After developing the basic approach, teams should work with financial planning to detail the business case, determining the ROI model for the initial phase(s) of the migration. It’s always a good idea to choose initial projects that can provide a strong, tangible contribution to the business once implemented. By focusing on time to value, the early stages of the migration effort can create resource availability and productivity to support future projects.
Bringing data together from disparate systems can be challenging, but preparing data for the cloud is an essential step to realising cloud value. “By aggregating data across the enterprise, businesses can gain the visibility to align operations and employees.
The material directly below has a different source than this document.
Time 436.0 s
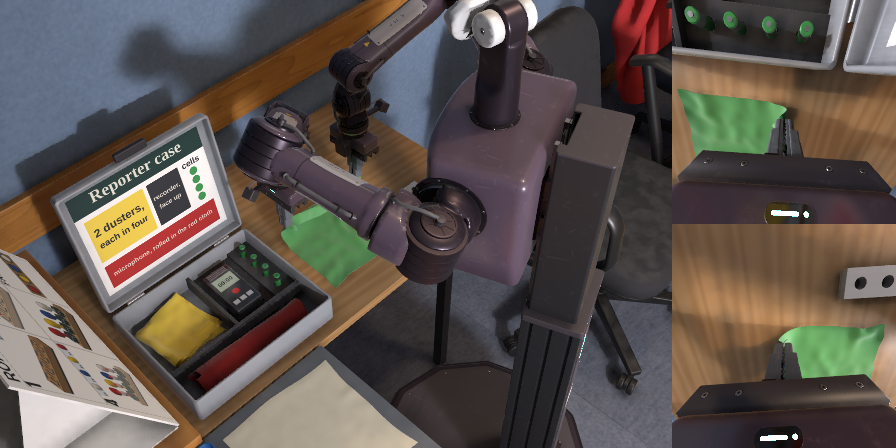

Assess data cleanliness and address data quality through improved input, while archiving unnecessary data or data that cannot be trusted to aid future decisions,” says Lewis.
Bringing data together for application integration and analytics requires a clear and strong approach to application integration, including the definition of data exchange standards and semantic maps to contextualise data once it’s been aggregated. For ongoing management of data exchanges, API-driven interfaces should be prioritised to maximise scalability and flexibility.
When selecting tools and partners, the business must recognise that cloud migration requires the consideration of different kinds of complexities. During implementation, applications might be running in parallel and need to work with other applications both in the cloud or on-premises. Applications from different cloud vendors will still need to be integrated to accommodate cross-functional workflows. Identifying platform technologies for integration, user access management, data aggregation, analytics and reporting should be done in concurrence with the initial application selection.
Lewis believes that choosing the right partners to help you design and implement the cloud strategy is therefore essential. Most businesses don’t have the capacity or expertise to do it themselves. “Partners should recognise that time to value will dictate a phased approach with clear milestones for tangible business contributions.”
Planning for the next phases is as critical as the initial deliberations. After the initial phases, the value a business achieves should be shared across the enterprise to drive support for the next cloud project. “For any cloud project to succeed, leaders must look beyond achieving a successful implementation and instead at how they can drive cultural evolution, identifying better ways to collaborate,” concludes Lewis. “The future is in the cloud, but that path doesn’t need to be cloudy.”